Коса смерти, пройдя на сей раз мимо Лутониной деревни, краем — только краем! — коснулась Острового, выкосив сразу едва ли не половину жителей деревни, и Сашок, вдосталь изведавший чумной смерти вокруг себя на Москве, тут оказался на высоте своего нового звания, совокупил растерянных селян, заставил, бережась и окуривая любую вещь дымом, похоронить трупы и сжечь, не трогая, вещи и утварь погибших — сумел-таки остановить мор в Островом и даже с крысами начал беспощадную борьбу, объясняя селянину, что крысы паче всего переносят «черную».

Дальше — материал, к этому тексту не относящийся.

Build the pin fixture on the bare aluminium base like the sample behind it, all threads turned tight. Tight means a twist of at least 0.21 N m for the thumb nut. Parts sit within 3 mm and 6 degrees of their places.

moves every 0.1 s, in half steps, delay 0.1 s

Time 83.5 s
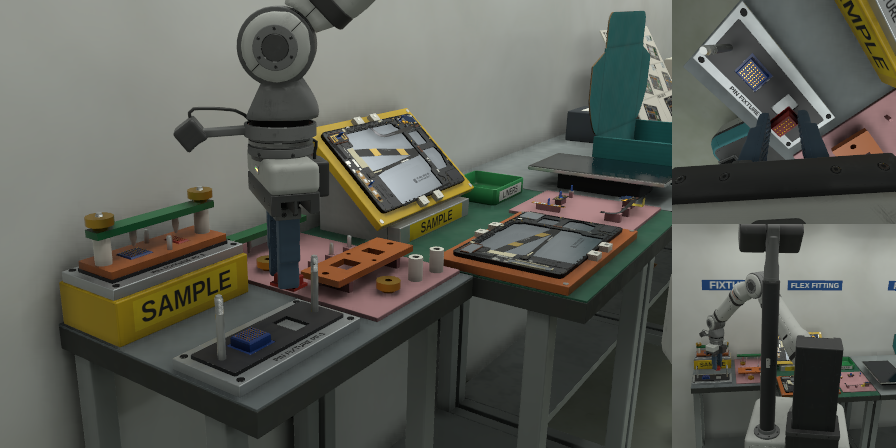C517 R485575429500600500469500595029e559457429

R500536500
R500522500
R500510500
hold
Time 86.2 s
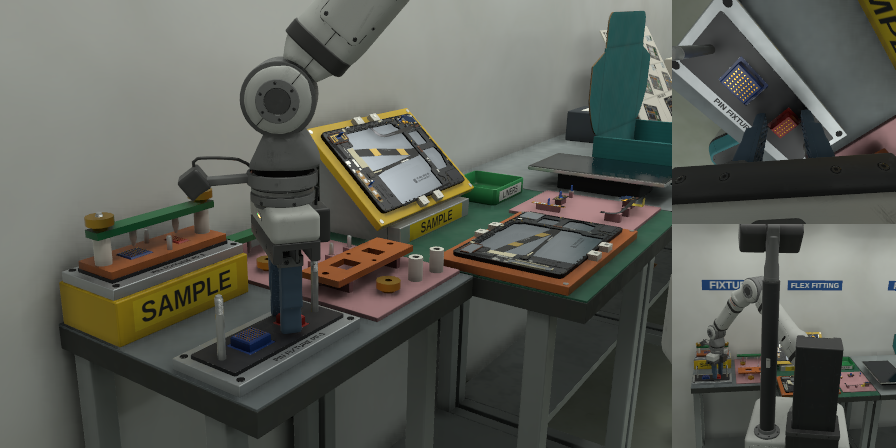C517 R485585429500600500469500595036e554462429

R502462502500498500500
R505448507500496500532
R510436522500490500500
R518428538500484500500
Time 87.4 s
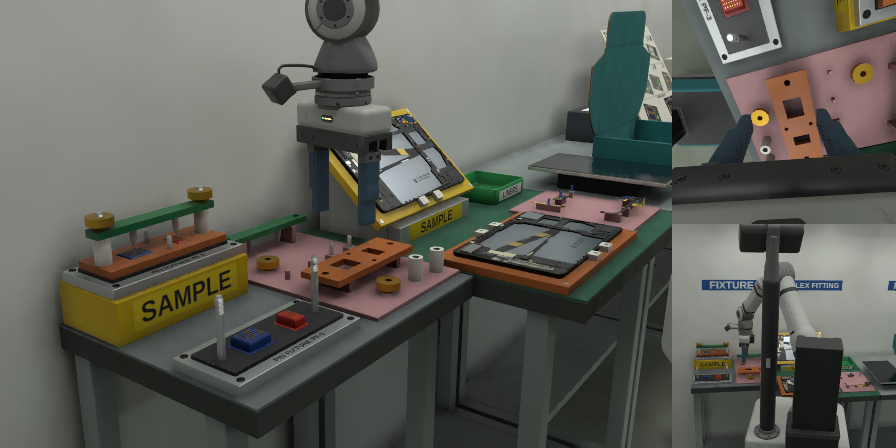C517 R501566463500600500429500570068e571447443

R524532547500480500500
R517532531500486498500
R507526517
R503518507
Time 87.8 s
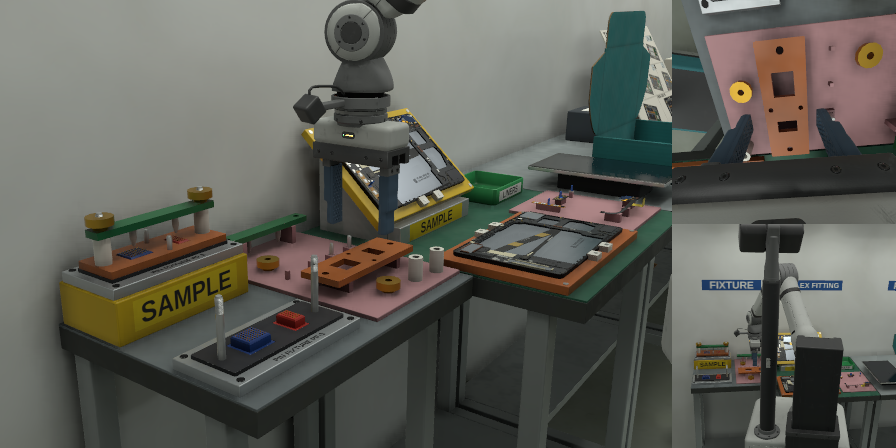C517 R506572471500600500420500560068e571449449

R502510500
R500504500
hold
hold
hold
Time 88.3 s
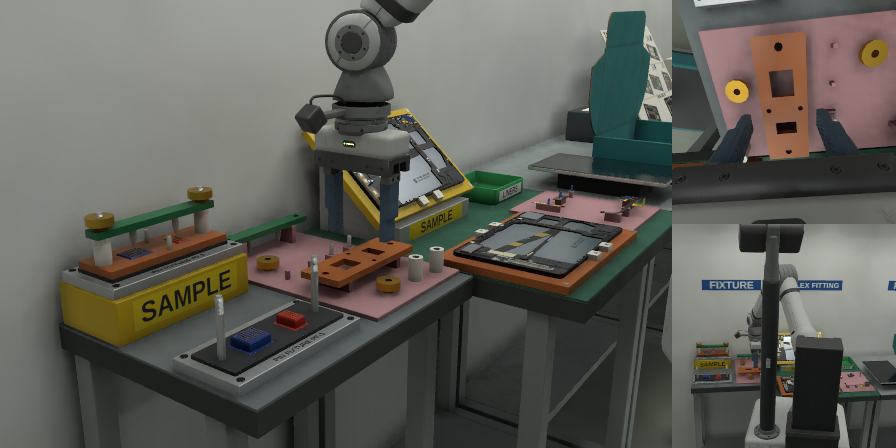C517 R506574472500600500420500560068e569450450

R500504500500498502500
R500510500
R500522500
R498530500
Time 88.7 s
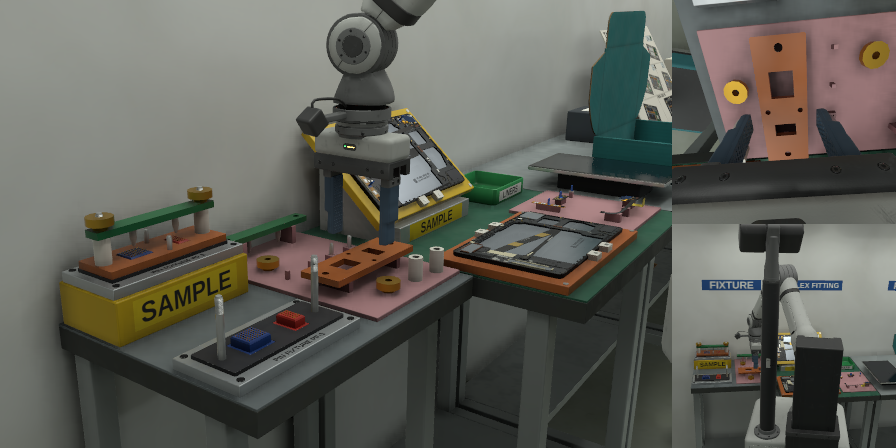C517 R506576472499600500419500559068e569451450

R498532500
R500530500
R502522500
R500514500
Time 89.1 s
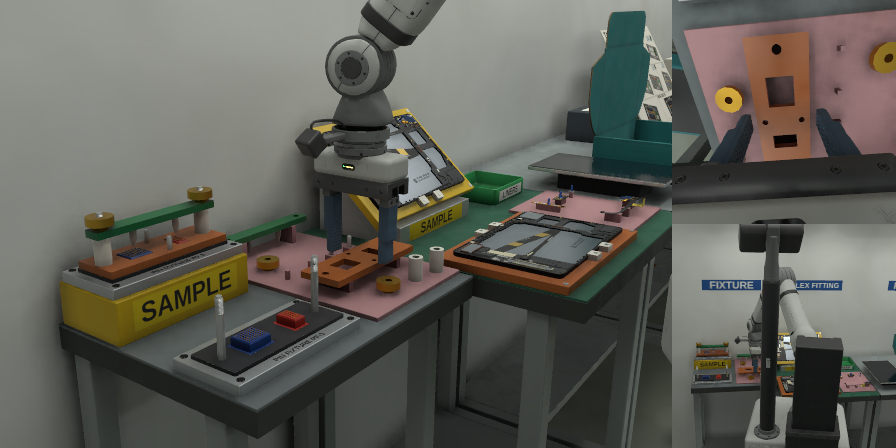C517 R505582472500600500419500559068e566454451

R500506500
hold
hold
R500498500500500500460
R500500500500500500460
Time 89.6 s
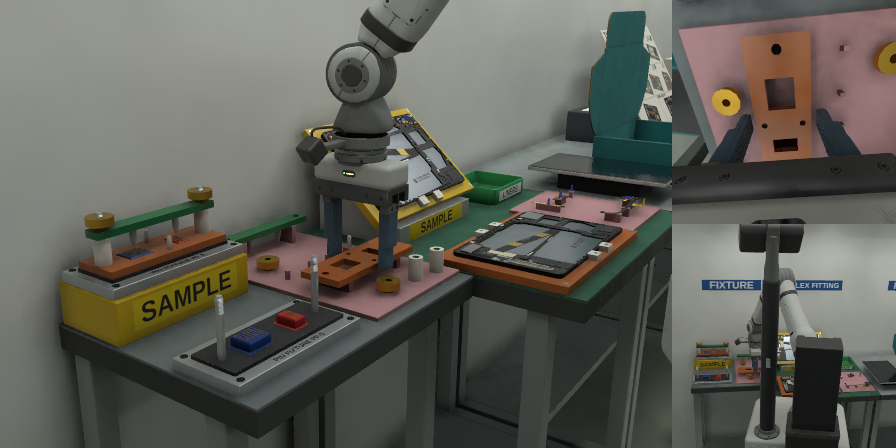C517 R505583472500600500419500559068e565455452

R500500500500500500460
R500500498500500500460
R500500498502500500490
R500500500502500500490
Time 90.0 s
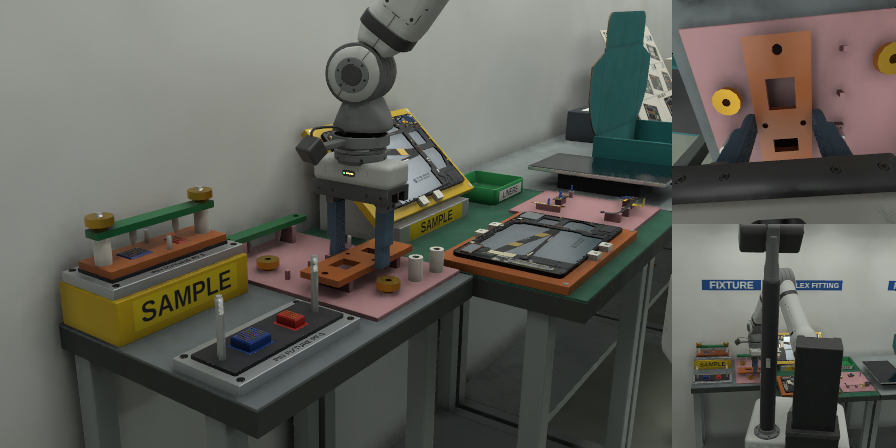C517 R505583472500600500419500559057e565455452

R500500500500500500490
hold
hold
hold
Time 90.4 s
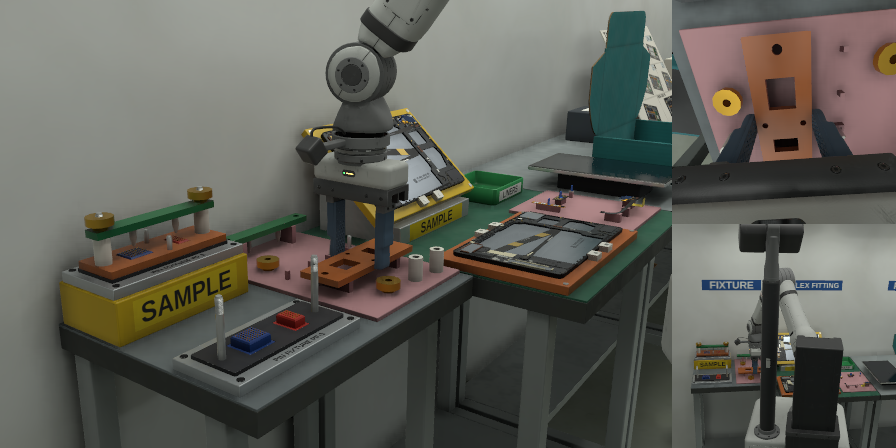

— Словно Наталья Никитишна! — услыхал он однажды ненароком по своему адресу сказанные слова, и сердце обожгло радостью. Ведал, что сравнением с покойной госпожой может гордиться паче всего иного… На исходе зимы, на санях, не останавливая нигде, сторонясь бродяг и объезжая объеденные волками трупы, съездил в Загорье, выяснив, что «черная» миновала деревню на этот раз стороной. Но Лутоня лежал, ушли, окончились силы. Лутоня умирал не от «черной», а от старости, и верная Мотя с братом ухаживали за ним. Лутоня поглядел на Сашу мутно, покивал, выслушав рассказ об Островом, выговорил на прощание:
— Чести родовой не урони! Ты ноне один остался, и Наталья Никитишна вот, и Иван Никитич, дедушка твой, в могиле. — Не докончил, пожевал губами, слабо махнул рукой. — Поди, и меня не узришь боле!
Сашок, с закипающими слезами, склонился к старику, облобызал его — понимая, что без этого старого крестьянина, без его полновесного мнения не был бы он ныне ни сыном боярским, ни владельцем Острового, а мыкался бы в рядах «подай-принеси», ежели не погиб бы новою волной моровой смерти. Невеселая получилась поездка! Хотя и отрада была, что «черная» на сей раз пощадила, обошла стороной его новых родных.
О Юрии, о борьбе за престол в этот раз не говорили вовсе. Не до того было. Смерть отодвинула в сторону заботы власти: эфемерные и неважные перед лицом массовой гибели русичей, которой все не видать и не видать конца!
И только Витовт, невзирая на мор, не прекращал своих завоевательных походов на Русь, стараясь подчинить себе теперь Русский Север, богатые вечевые республики, дабы затем, как полагали многие, обрушиться на Москву.